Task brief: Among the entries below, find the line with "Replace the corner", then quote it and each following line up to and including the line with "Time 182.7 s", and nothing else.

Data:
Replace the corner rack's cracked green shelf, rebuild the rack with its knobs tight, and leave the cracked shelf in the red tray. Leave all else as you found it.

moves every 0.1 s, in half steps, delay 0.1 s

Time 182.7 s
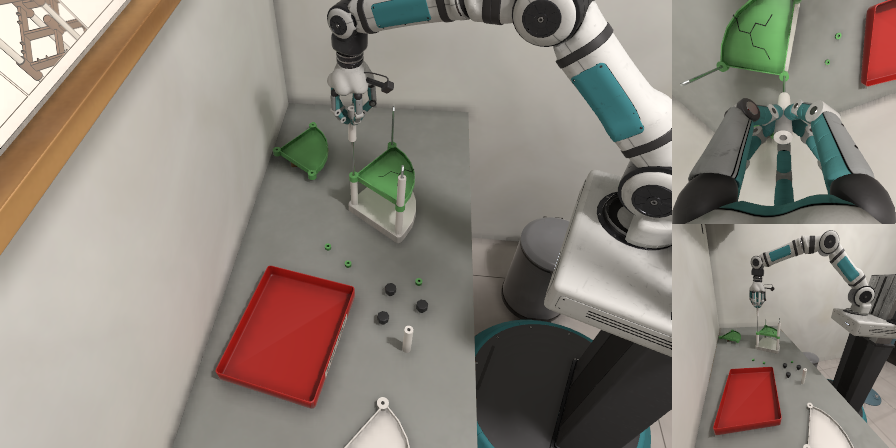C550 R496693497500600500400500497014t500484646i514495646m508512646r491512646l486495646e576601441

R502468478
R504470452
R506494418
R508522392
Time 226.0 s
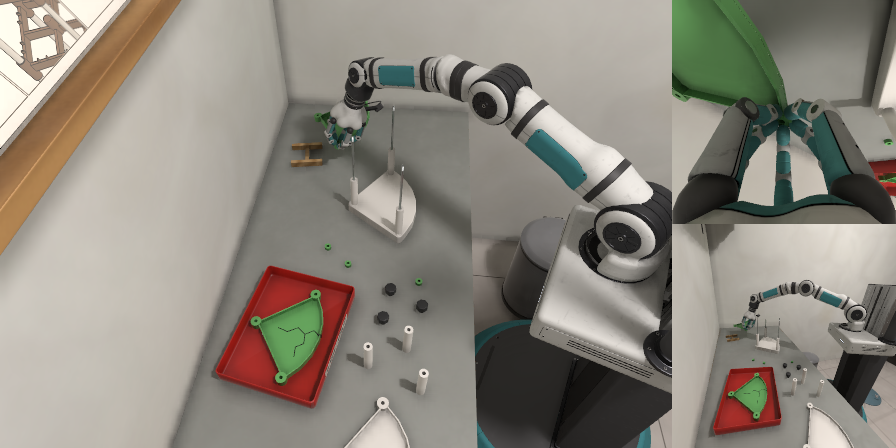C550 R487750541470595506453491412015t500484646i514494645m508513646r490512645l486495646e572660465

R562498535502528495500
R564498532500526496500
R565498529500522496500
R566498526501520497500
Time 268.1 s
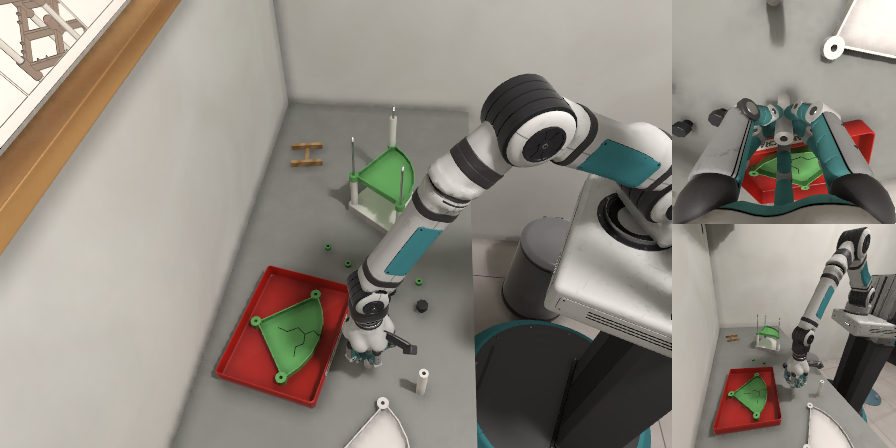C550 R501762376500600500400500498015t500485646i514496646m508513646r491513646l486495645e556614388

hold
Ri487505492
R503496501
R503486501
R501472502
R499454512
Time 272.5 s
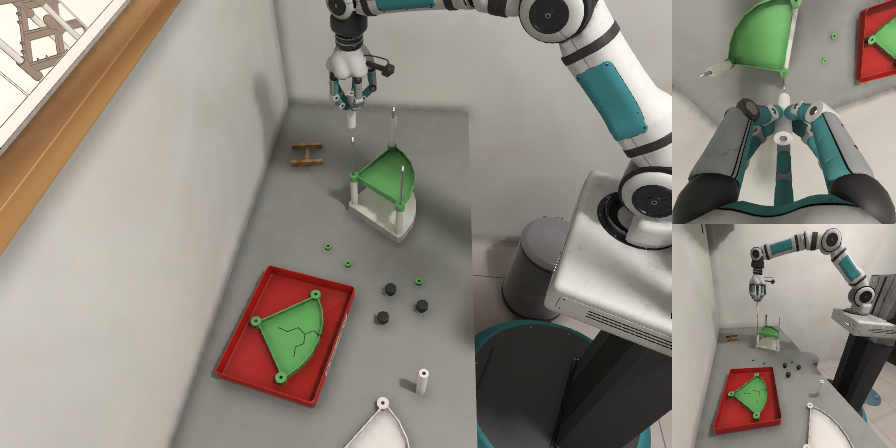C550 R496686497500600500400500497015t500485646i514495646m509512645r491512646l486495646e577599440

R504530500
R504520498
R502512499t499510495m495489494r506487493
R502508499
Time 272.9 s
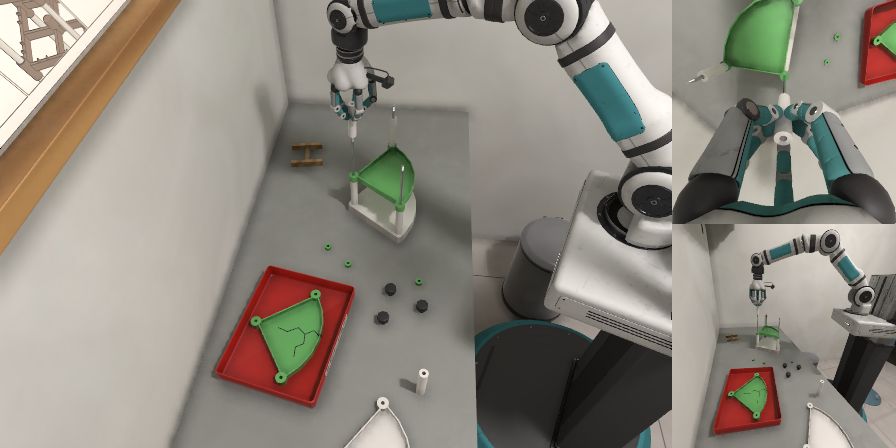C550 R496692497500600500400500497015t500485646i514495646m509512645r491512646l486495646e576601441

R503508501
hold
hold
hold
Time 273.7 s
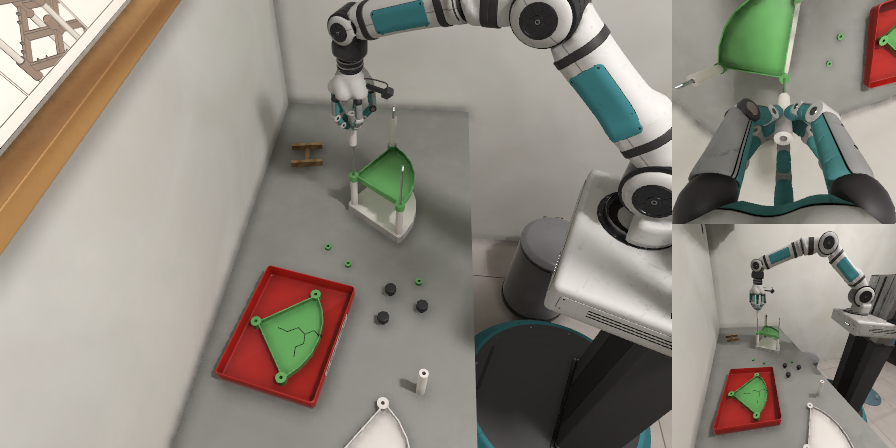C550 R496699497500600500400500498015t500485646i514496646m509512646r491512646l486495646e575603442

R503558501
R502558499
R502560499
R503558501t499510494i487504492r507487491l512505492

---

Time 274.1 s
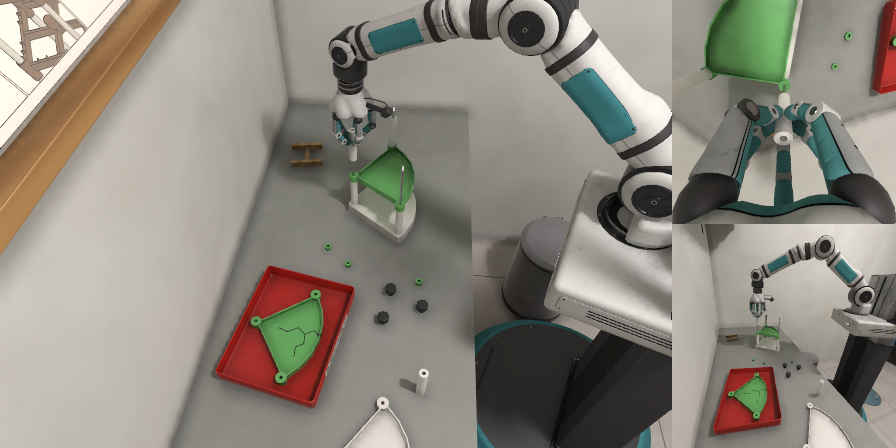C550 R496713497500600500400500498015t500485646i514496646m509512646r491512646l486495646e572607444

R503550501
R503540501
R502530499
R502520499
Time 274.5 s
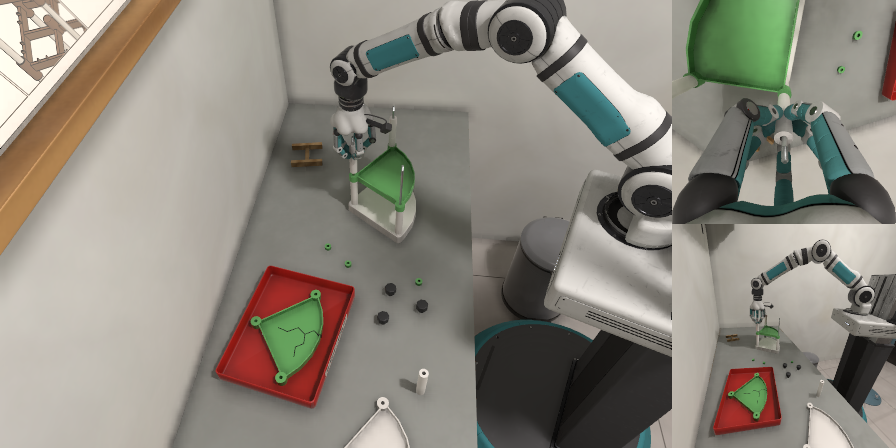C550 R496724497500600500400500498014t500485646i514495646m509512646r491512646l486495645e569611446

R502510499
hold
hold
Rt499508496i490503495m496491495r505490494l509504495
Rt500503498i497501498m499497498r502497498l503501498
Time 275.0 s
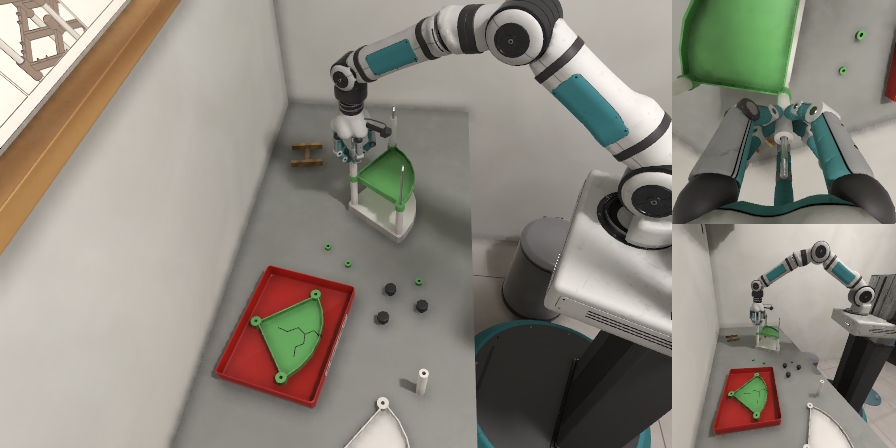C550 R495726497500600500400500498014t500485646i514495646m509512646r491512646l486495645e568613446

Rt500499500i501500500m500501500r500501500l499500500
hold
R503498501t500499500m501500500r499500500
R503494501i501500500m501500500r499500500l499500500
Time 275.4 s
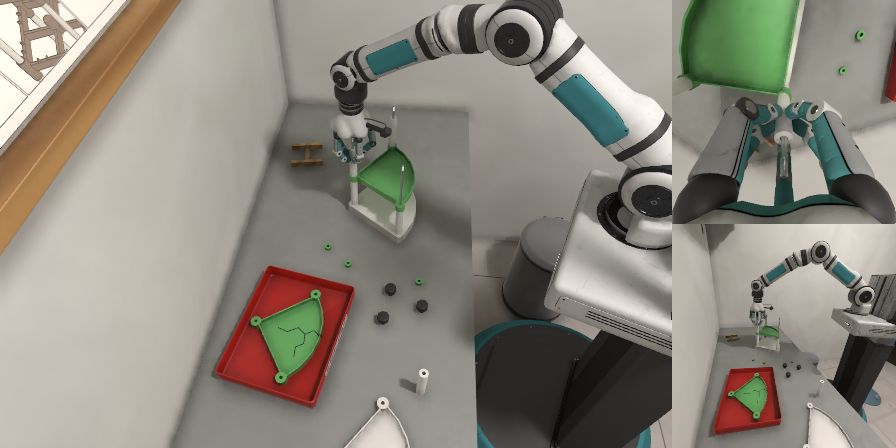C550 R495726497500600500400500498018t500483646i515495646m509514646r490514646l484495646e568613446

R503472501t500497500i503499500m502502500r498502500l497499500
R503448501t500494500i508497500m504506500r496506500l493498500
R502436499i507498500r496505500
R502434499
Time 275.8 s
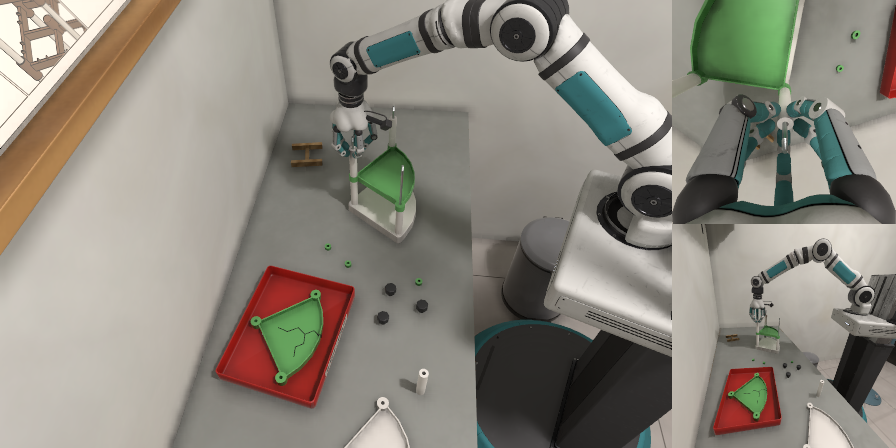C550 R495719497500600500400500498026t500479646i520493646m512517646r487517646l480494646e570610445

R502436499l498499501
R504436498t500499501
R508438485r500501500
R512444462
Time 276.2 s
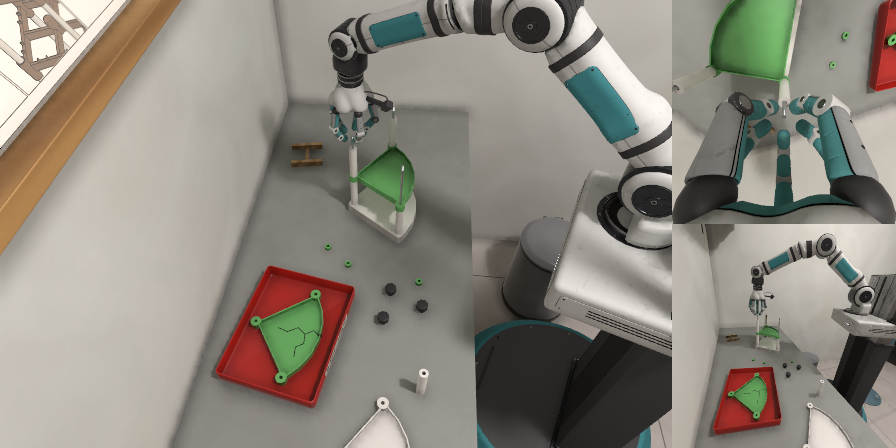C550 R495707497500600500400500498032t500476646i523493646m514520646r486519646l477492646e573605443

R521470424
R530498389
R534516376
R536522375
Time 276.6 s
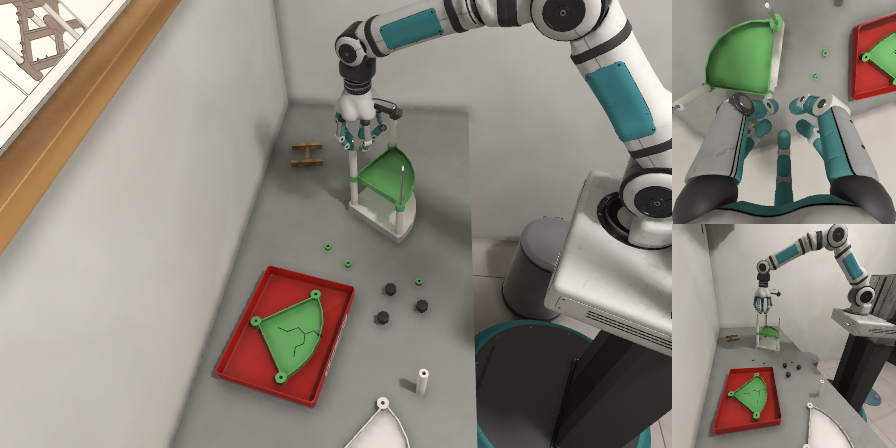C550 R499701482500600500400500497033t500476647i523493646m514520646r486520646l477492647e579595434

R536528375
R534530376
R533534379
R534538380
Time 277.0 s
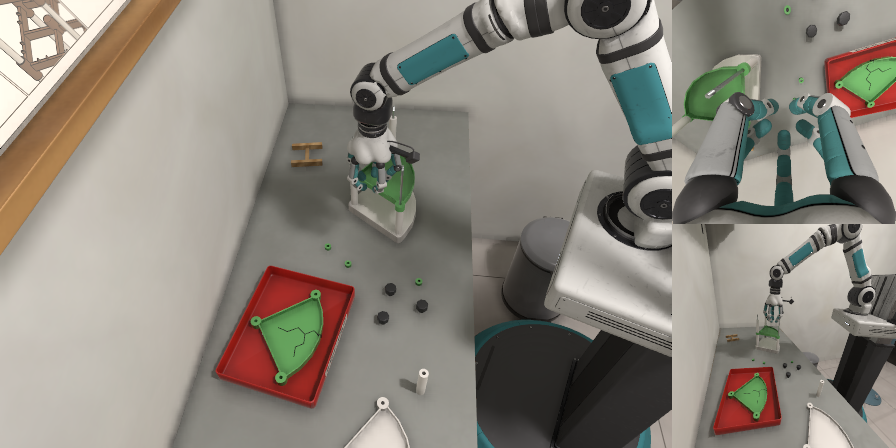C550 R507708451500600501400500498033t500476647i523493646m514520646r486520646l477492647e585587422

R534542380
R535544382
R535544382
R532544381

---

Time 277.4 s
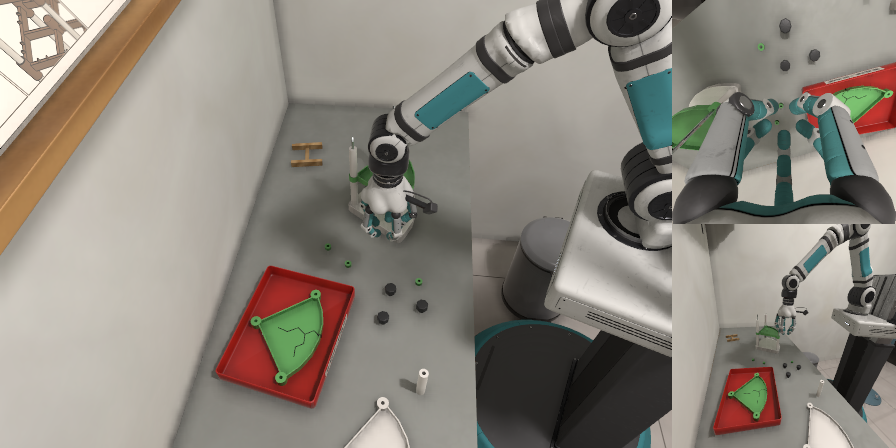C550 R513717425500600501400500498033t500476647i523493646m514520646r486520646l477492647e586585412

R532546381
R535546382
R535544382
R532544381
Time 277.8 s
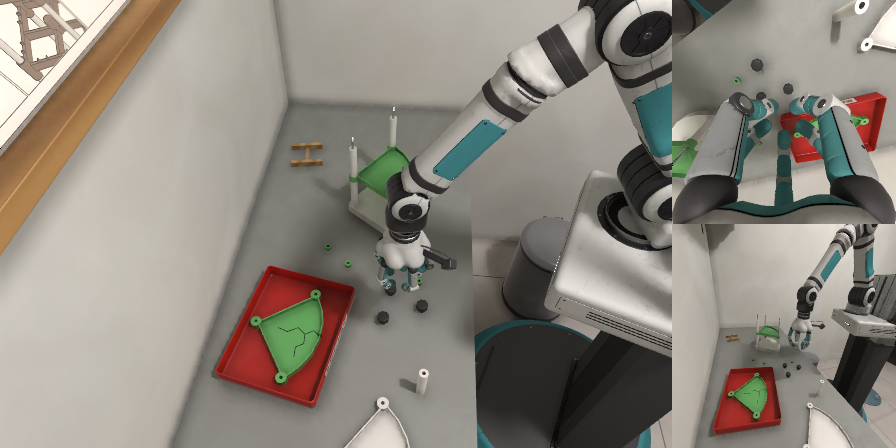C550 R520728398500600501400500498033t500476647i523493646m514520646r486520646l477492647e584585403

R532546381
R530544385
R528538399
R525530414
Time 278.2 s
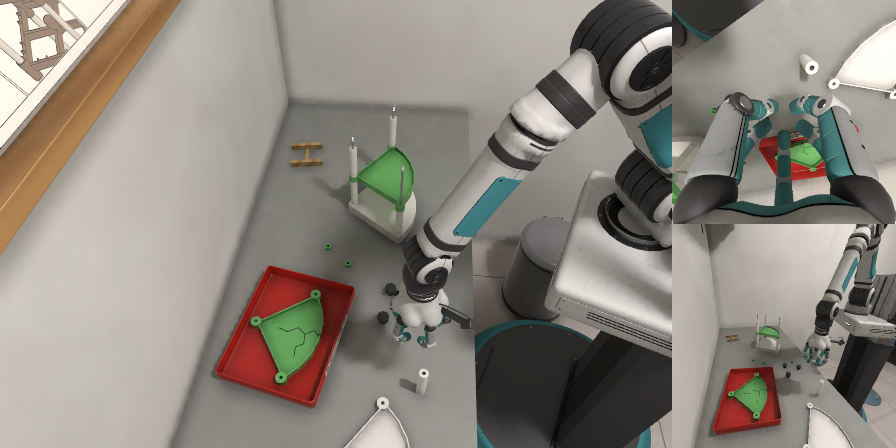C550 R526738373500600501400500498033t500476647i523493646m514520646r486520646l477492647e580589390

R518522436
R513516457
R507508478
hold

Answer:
Replace the corner rack's cracked green shelf, rebuild the rack with its knobs tight, and leave the cracked shelf in the red tray. Leave all else as you found it.

moves every 0.1 s, in half steps, delay 0.1 s

Time 182.7 s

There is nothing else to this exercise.